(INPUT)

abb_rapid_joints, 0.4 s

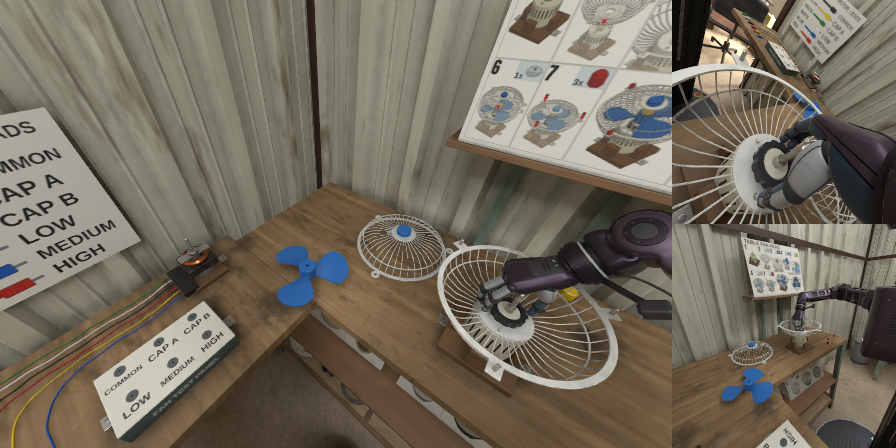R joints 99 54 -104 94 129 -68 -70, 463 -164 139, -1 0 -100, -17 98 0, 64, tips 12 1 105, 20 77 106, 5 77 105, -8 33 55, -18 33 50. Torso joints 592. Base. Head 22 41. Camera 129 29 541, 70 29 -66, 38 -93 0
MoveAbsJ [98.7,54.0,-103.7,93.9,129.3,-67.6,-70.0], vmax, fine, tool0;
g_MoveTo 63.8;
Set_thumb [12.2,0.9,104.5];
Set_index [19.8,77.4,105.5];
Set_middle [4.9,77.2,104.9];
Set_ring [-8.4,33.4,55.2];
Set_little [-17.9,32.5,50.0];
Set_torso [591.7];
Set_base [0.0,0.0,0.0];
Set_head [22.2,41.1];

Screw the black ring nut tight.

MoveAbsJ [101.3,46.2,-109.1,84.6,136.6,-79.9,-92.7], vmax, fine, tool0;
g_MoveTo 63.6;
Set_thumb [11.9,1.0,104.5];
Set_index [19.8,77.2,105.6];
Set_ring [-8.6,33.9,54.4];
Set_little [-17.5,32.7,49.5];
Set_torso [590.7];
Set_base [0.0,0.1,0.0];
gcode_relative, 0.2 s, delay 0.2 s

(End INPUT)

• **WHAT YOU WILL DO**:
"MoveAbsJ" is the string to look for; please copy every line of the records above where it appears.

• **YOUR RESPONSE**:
MoveAbsJ [98.7,54.0,-103.7,93.9,129.3,-67.6,-70.0], vmax, fine, tool0;
MoveAbsJ [101.3,46.2,-109.1,84.6,136.6,-79.9,-92.7], vmax, fine, tool0;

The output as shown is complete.